Could you please recheck RLS with functional index?

regards, 
Mark Zhao

------------------ Original ------------------
From: "Tom Lane" <tgl(at)sss(dot)pgh(dot)pa(dot)us>;
Date: Wed, Oct 26, 2016 05:58 AM
To: "pgsql-hackers"<pgsql-hackers(at)postgreSQL(dot)org>;

Subject: Improving RLS planning

Currently, we don't produce very good plans when row-level security
is enabled.  An example is that, given

create table t1 (pk1 int primary key, label text);
create table t2 (pk2 int primary key, fk int references t1);

then for

select * from t1, t2 where pk1 = fk and pk2 = 42;

you would ordinarily get a cheap plan like

 Nested Loop
   ->  Index Scan using t2_pkey on t2
         Index Cond: (pk2 = 42)
   ->  Index Scan using t1_pkey on t1
         Index Cond: (pk1 = t2.fk)

But stick an RLS policy on t1, and that degrades to a seqscan, eg

 Nested Loop
   Join Filter: (t1.pk1 = t2.fk)
   ->  Index Scan using t2_pkey on t2
         Index Cond: (pk2 = 42)
   ->  Seq Scan on t1
         Filter: (label = 'public'::text)

The reason for this is that we implement RLS by turning the reference
to t1 into a sub-SELECT, and the planner's recursive invocation of
subquery_planner produces only a seqscan path for t1, there not being
any reason visible in the subquery for it to do differently.

I have been thinking about improving this by allowing subquery_planner
to generate parameterized paths; but the more I think about that the
less satisfied I am with it.  It will be quite expensive and probably
will still fail to find desirable plans in many cases.  (I've not given
up on parameterized subquery paths altogether --- I just feel it'd be a
brute-force and not very effective way of dealing with RLS.)

The alternative I'm now thinking about pursuing is to get rid of the
conversion of RLS quals to subqueries.  Instead, we can label individual
qual clauses with security precedence markings.  Concretely, suppose we
add an "int security_level" field to struct RestrictInfo.  The semantics
of this would be that a qual with a lower security_level value must be
evaluated before a qual with a higher security_level value, unless the
latter qual is leakproof.  (It would likely also behoove us to add a
"leakproof" bool field to struct RestrictInfo, to avoid duplicate
leakproof-ness checks on quals.  But that's just an optimization.)

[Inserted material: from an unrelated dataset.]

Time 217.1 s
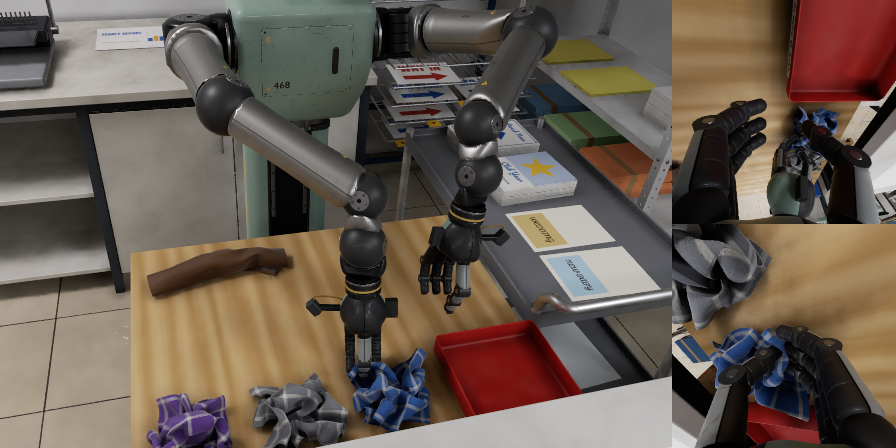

In the initial implementation, quals coming from a RangeTblEntry's
securityQuals field would have security_level 0, quals coming from
anywhere else would have security_level 1; except that if we know
there are no security quals anywhere (ie not Query->hasRowSecurity),
we could give all quals security_level 0.  (I think this exception
may be worth making because there's no need to test leakproofness
for a qual with security level 0; it could never be a candidate
for security delay anyway.)

Having done that much, I think all we need in order to get rid of
RLS subqueries, and just stick RLS quals into their relation's
baserestrictinfo list, are two rules:

1. When selecting potential indexquals, a RestrictInfo can be considered
for indexqual use only if it is leakproof or has security_level <= the
minimum among the table's baserestrictinfo clauses.

2. In order_qual_clauses, sort first by security_level and second by cost.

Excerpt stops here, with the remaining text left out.